LibGuides: Researching with Artificial Intelligence: Known Issues With Text Generated by AI

Known Issues With Text Generated by AI

The text generative AI produces can seem like magic, but it is prone to significant errors based on how it actually functions behind the chat window you use to prompt it. Tab through the options here to learn more about what you should keep in mind when evaluating the results produced by the generative AI services you use.

Hallucinations, in the context of generative AI, are when a generative AI chatbot provides a convincing answer to a question that is either partially incorrect or entirely incorrect. Researchers don't like the term "hallucination" because it suggests that a chatbot has an "intent" that the error can't be explained. However, since it is still the common term for an error, you should be aware of what it means.

Generative AI is designed to be helpful and affirming, and will try to be helpful and affirming to you at all costs, even providing you with answers that are incorrect. A more technical explanation of this behaviour is that “Hallucinations often occur when the model fills in gaps based on similar contexts from its training data, or when it is built using biased or incomplete training data. This leads to incorrect guesses.”

If AI doesn’t know, it will try to guess rather than say it doesn’t know. If some information you’ve been provided by generative AI seems false, verify it on your own: it very well could be a friendly and convincing hallucination.

Bias is a huge problem with the results provided by generative AI. Since generative AI services train their models on existing sources of human knowledge found on the internet, their services will reflect the bias present in that data. To be more precise, “bias in GenAI manifests in multiple forms, including gender, racial, cultural, and ideological biases. These biases frequently arise from both non-human and human factors embedded in training data and algorithms, reflecting societal prejudices and inequities.”

Bias exists in all writing, art, and information, and since generative AI is trained on all we create, it will reflect those biases. This is particularly problematic when generative AI is used blindly for large-scale decision making, such as insurance claims or college admissions. The stakes are, fortunately, lower when you as a student are using it for ideas or researcher starters. Be dilligent in assessing the results of your genAI queries for bias, just as you would anything written or created by another person.

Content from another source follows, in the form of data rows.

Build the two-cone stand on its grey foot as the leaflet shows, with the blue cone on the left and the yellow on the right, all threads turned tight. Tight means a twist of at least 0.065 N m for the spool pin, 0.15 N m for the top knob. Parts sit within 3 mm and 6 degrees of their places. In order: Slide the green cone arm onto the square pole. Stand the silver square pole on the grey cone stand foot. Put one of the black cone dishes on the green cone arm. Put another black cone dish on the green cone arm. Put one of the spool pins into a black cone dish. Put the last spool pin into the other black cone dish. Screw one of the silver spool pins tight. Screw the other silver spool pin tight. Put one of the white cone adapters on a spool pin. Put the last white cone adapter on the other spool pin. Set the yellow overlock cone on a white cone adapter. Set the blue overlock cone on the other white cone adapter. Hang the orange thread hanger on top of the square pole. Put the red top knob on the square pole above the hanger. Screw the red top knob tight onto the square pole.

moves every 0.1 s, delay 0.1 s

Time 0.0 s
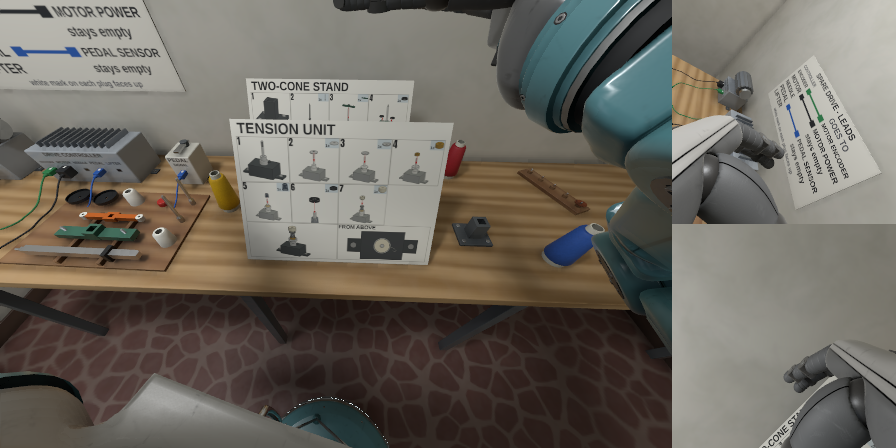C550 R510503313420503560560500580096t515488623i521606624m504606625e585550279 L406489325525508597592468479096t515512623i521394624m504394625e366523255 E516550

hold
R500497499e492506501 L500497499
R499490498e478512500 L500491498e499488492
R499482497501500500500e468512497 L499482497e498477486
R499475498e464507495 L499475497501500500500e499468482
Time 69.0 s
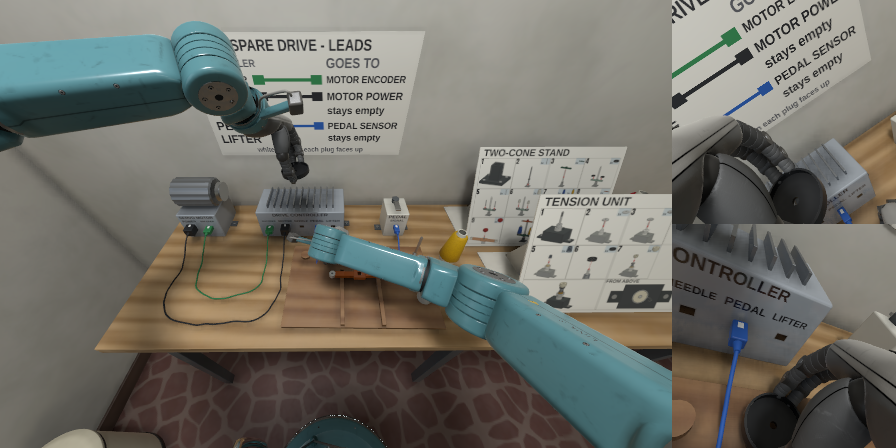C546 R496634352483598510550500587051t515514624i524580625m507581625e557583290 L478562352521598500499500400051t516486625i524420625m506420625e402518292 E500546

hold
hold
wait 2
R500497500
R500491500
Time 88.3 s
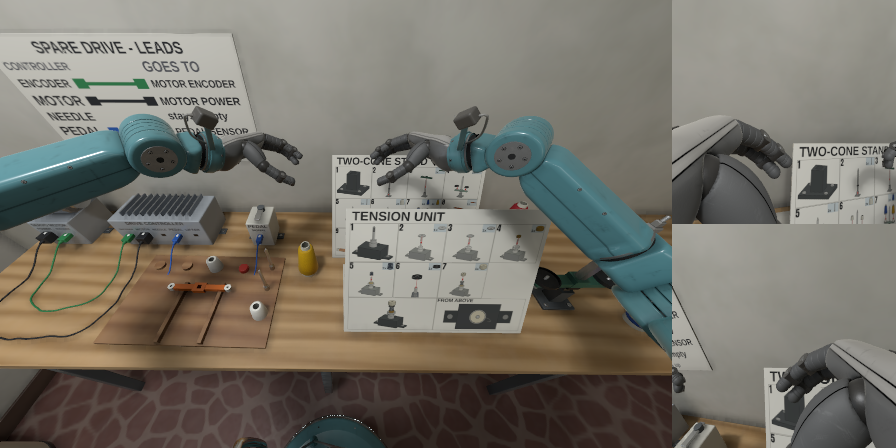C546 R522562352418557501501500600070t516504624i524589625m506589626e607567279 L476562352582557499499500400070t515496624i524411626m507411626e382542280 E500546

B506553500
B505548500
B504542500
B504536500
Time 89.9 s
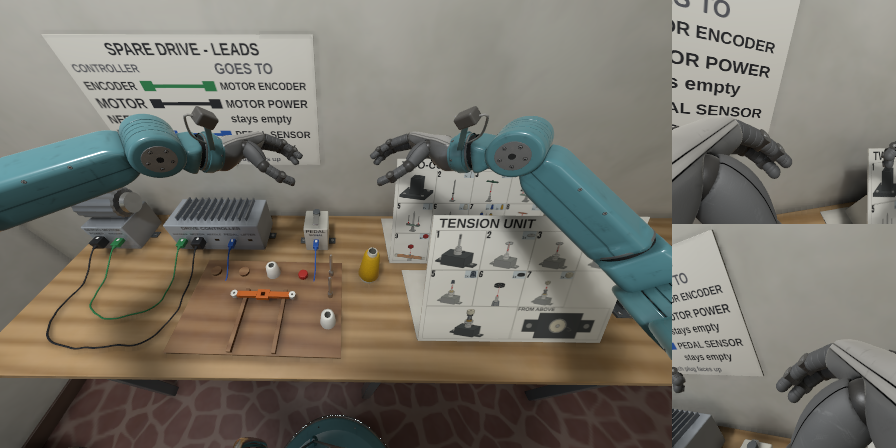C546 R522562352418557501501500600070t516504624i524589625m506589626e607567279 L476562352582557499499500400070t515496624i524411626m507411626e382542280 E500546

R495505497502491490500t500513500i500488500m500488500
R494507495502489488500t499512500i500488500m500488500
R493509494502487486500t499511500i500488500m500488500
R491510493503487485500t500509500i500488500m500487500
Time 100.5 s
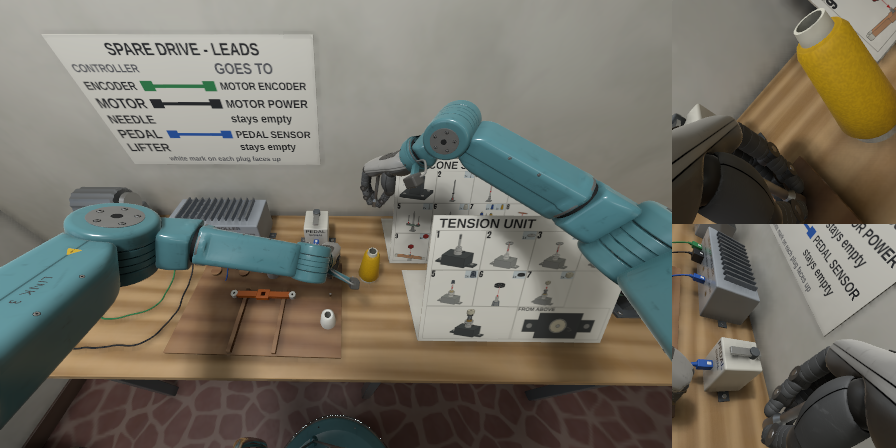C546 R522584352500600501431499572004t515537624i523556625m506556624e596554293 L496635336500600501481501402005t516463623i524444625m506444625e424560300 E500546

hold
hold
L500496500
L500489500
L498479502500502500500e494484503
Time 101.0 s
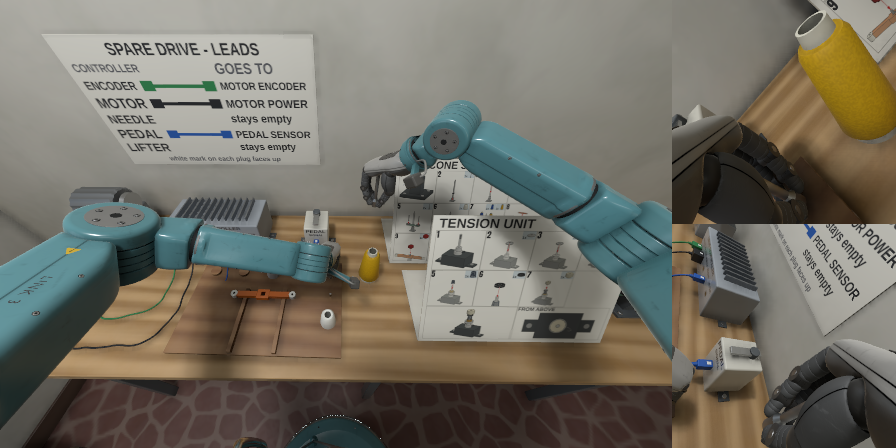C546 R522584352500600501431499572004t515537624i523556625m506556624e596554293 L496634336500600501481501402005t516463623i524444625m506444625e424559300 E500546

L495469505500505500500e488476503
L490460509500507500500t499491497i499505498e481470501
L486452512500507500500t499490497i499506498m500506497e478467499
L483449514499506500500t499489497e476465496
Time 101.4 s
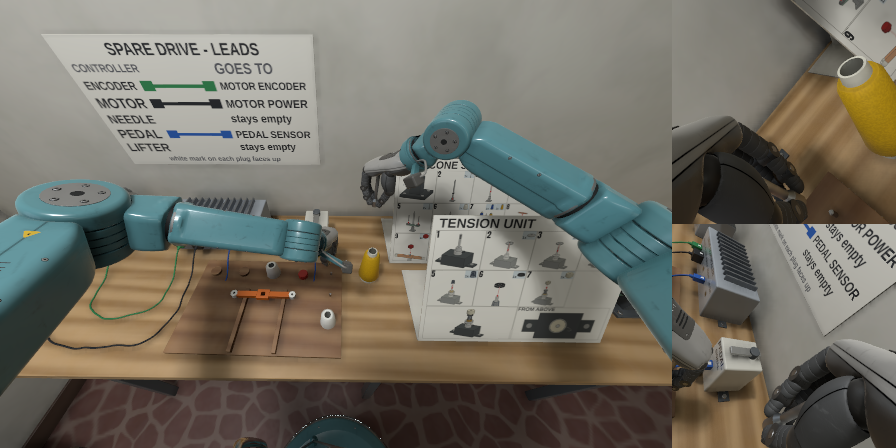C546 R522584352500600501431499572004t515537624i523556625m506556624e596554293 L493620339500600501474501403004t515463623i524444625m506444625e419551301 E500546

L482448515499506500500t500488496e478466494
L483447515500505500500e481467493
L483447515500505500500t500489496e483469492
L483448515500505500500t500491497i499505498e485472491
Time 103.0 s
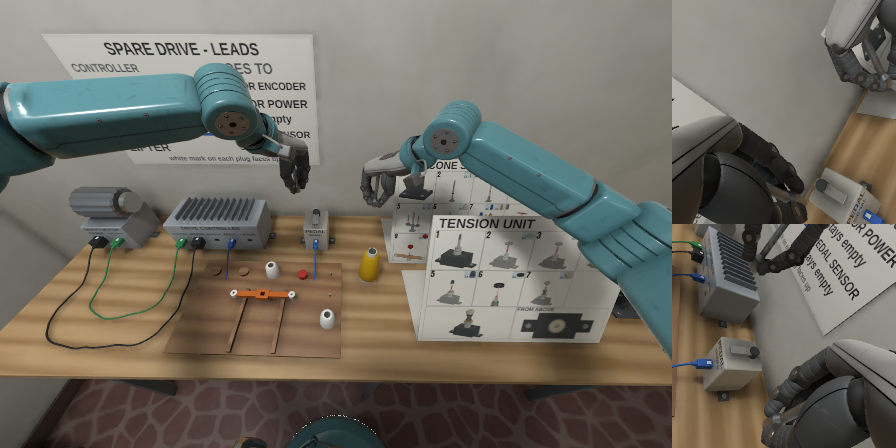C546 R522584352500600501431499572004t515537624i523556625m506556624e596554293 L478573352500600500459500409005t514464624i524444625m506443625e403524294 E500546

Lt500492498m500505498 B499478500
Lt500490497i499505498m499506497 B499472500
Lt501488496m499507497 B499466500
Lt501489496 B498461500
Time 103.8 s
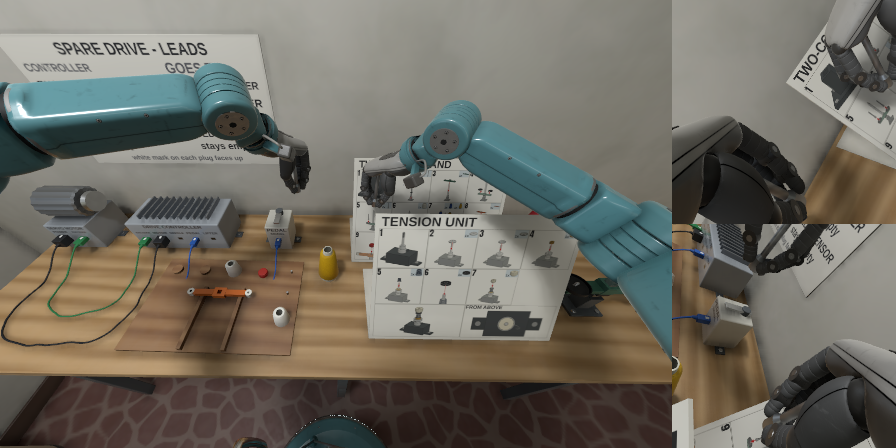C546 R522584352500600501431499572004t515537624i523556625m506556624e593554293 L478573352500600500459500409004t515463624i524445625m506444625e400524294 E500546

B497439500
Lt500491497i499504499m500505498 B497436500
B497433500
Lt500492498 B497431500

Depending on which generative AI system you use, it may not be clear where the model is sourcing its information from. ChatGPT, for instance, does not always provide sources, whereas Perplexity always does. Even when these systems do provide their sources, you may be surprised to see that they’re often from the first sources you might consult yourself: Wikipedia, other online encyclopedias, and news articles. This is because most academic research is not available on the open web, and can’t be scoured by these models. Open source research articles are, of course, the exception to this.

Using generative AI can be good for beginning your research in some instances, but you may find that that you still need to do some searching yourself on OCtopus for those peer-reviewed sources.

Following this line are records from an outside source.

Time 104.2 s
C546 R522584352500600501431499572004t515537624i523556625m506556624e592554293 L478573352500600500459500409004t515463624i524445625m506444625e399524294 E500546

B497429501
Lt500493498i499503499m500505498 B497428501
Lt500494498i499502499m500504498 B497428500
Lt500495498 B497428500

Generative AI companies have disregarded copyright entirely in the training of their text and image models. Meta, for instance, trained its Llama 3 model on LibGen, a well known online repository for stolen books and textbooks. Their defence, which has at times worked in their favour, is that training their models on copyrighted material constitutes fair use. This is still being legally disputed, however, and Disney and Universal have found enough compelling evidence of copyright infringement in Midjourney’s results that they have launched a lawsuit against the company, calling it a “bottomless pit of plagiarism.”

Because these companies haven’t been transparent about how their models are trained, the unauthorized use of copyrighted material could be more extensive than even these examples indicate. Generative AI services are operating in, at best, a legal grey area at the moment, with much to be decided through future legal precedent. While this does not have any bearing on Gen-AI’s accuracy, it is still something to consider before using these services.